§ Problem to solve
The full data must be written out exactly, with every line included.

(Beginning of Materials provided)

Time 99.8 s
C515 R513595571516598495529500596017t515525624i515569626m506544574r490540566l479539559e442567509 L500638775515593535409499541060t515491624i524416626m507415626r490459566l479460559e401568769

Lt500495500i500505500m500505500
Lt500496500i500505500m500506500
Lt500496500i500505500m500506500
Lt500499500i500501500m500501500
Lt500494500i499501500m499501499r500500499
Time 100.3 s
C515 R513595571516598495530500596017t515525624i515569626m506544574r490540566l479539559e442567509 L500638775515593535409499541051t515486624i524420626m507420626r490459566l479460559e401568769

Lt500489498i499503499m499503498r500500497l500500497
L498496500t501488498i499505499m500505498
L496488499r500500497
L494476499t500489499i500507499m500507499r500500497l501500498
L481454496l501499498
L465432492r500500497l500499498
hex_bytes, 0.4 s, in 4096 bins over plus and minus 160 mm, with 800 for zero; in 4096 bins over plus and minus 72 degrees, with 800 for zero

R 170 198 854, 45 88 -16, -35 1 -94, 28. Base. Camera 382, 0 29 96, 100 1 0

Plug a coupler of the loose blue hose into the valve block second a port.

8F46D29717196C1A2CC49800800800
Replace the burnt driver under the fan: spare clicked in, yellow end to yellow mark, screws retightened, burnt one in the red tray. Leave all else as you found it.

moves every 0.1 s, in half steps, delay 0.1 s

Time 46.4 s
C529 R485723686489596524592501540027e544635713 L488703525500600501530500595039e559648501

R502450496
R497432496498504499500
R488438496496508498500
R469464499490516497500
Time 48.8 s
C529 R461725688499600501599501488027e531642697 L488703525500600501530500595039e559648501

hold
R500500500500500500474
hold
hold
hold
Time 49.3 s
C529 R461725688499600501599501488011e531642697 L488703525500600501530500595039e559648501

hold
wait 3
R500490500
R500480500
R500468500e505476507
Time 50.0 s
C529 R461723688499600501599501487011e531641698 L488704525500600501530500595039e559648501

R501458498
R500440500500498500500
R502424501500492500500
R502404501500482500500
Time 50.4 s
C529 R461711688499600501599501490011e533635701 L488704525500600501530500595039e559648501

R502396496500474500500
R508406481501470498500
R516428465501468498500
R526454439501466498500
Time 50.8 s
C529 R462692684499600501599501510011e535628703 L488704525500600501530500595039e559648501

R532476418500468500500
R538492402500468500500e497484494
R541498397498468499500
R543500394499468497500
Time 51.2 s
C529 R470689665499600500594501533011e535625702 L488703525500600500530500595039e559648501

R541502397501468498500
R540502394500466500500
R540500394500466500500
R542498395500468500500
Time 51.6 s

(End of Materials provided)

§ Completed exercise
Time 99.8 s
C515 R513595571516598495529500596017t515525624i515569626m506544574r490540566l479539559e442567509 L500638775515593535409499541060t515491624i524416626m507415626r490459566l479460559e401568769

Lt500495500i500505500m500505500
Lt500496500i500505500m500506500
Lt500496500i500505500m500506500
Lt500499500i500501500m500501500
Lt500494500i499501500m499501499r500500499
Time 100.3 s
C515 R513595571516598495530500596017t515525624i515569626m506544574r490540566l479539559e442567509 L500638775515593535409499541051t515486624i524420626m507420626r490459566l479460559e401568769

Lt500489498i499503499m499503498r500500497l500500497
L498496500t501488498i499505499m500505498
L496488499r500500497
L494476499t500489499i500507499m500507499r500500497l501500498
L481454496l501499498
L465432492r500500497l500499498
hex_bytes, 0.4 s, in 4096 bins over plus and minus 160 mm, with 800 for zero; in 4096 bins over plus and minus 72 degrees, with 800 for zero

R 170 198 854, 45 88 -16, -35 1 -94, 28. Base. Camera 382, 0 29 96, 100 1 0

Plug a coupler of the loose blue hose into the valve block second a port.

8F46D29717196C1A2CC49800800800
Replace the burnt driver under the fan: spare clicked in, yellow end to yellow mark, screws retightened, burnt one in the red tray. Leave all else as you found it.

moves every 0.1 s, in half steps, delay 0.1 s

Time 46.4 s
C529 R485723686489596524592501540027e544635713 L488703525500600501530500595039e559648501

R502450496
R497432496498504499500
R488438496496508498500
R469464499490516497500
Time 48.8 s
C529 R461725688499600501599501488027e531642697 L488703525500600501530500595039e559648501

hold
R500500500500500500474
hold
hold
hold
Time 49.3 s
C529 R461725688499600501599501488011e531642697 L488703525500600501530500595039e559648501

hold
wait 3
R500490500
R500480500
R500468500e505476507
Time 50.0 s
C529 R461723688499600501599501487011e531641698 L488704525500600501530500595039e559648501

R501458498
R500440500500498500500
R502424501500492500500
R502404501500482500500
Time 50.4 s
C529 R461711688499600501599501490011e533635701 L488704525500600501530500595039e559648501

R502396496500474500500
R508406481501470498500
R516428465501468498500
R526454439501466498500
Time 50.8 s
C529 R462692684499600501599501510011e535628703 L488704525500600501530500595039e559648501

R532476418500468500500
R538492402500468500500e497484494
R541498397498468499500
R543500394499468497500
Time 51.2 s
C529 R470689665499600500594501533011e535625702 L488703525500600500530500595039e559648501

R541502397501468498500
R540502394500466500500
R540500394500466500500
R542498395500468500500
Time 51.6 s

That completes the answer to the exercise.